2. Running out after year one (or finding mold on half of them and having to throw them away)  and asking people to ship tampons for me. Especially going through the "what type/brand do you prefer" converstation.

3. Having to order them over the radio for a supply flight because email is down.

And you all should be happy too that you will never again after this post have to hear (read) me rant about tampons! (I know all the men who read this blog will be especially happy)

Now let's all sing the Hallelujah Chorus together!

Tuesday, September 2, 2014

Article

A friend asked me to write an article for a digital discipleship magazine. I went to the site and realized two things...

1) It was pretty hard-core must read kinda stuff that makes you think.

2) I was the only female contributor.

So, I quickly realized that its readers probably didn't want to hear my theories on first graders carrying shivs or how I only recently stopped hoarding tampons out of habit.

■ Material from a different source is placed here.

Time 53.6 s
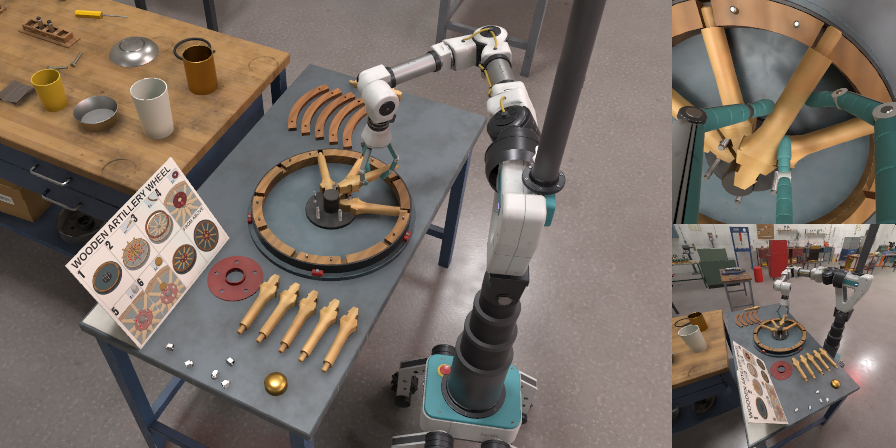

I had been working on a little (ok long) piece about racism in my home culture (the deep south) and the Christian church, so I tossed it out there and they edited a bit to make me sound like a much better writer than I actually am and published it.

Yeah, I'm kind of a big deal...not really...I just wanted to say that. 

 I really was just thinking about all these things as we came home and I realized that my kids no longer have a lot of interaction with people of a different race. I was concerned that the multitude of benefits that they have gained from traveling the world and spending time with people from many different cultures and races would be lost in these nine short months. I then realized this wasn't the case just in our extracurricular activities but that EVERYTHING they watch on TV mostly has white people in it (except of course for Doc McStuffins). I tried to incorporated media from other races and realized...there wasn't a lot to choose from! WHITE PEOPLE ARE EVERYWHERE!!!!

And the most disturbing thing of all was that in all the different churches we have been in there has been minimal representation from any race other than caucasian.

So I wrote this...

http://www.alta-forma.com/racism-north-american-church/

Just some thoughts. From a white girl. That is all.


Monday, September 1, 2014

First American Birthday


My baby turned four today. It was her fist time to celebrate the day she entered this world in America.

Birthdays one, two, and three were all celebrated in Papua New Guinea.

first birthday

second birthday

      
third birthday
They were all fun for her, but sort of simple. You have to get really creative in PNG and it wears me out.  So I actually enjoyed Chuck E. Cheese this year even though I think I had a tiny seizure and I am pretty sure it is some sort of secret Casino training/brainwashing center for children.

I enjoyed just going, having my kids be completely entertained, fed, filled with cake (not made by me) then leaving while someone else cleaned up the mess.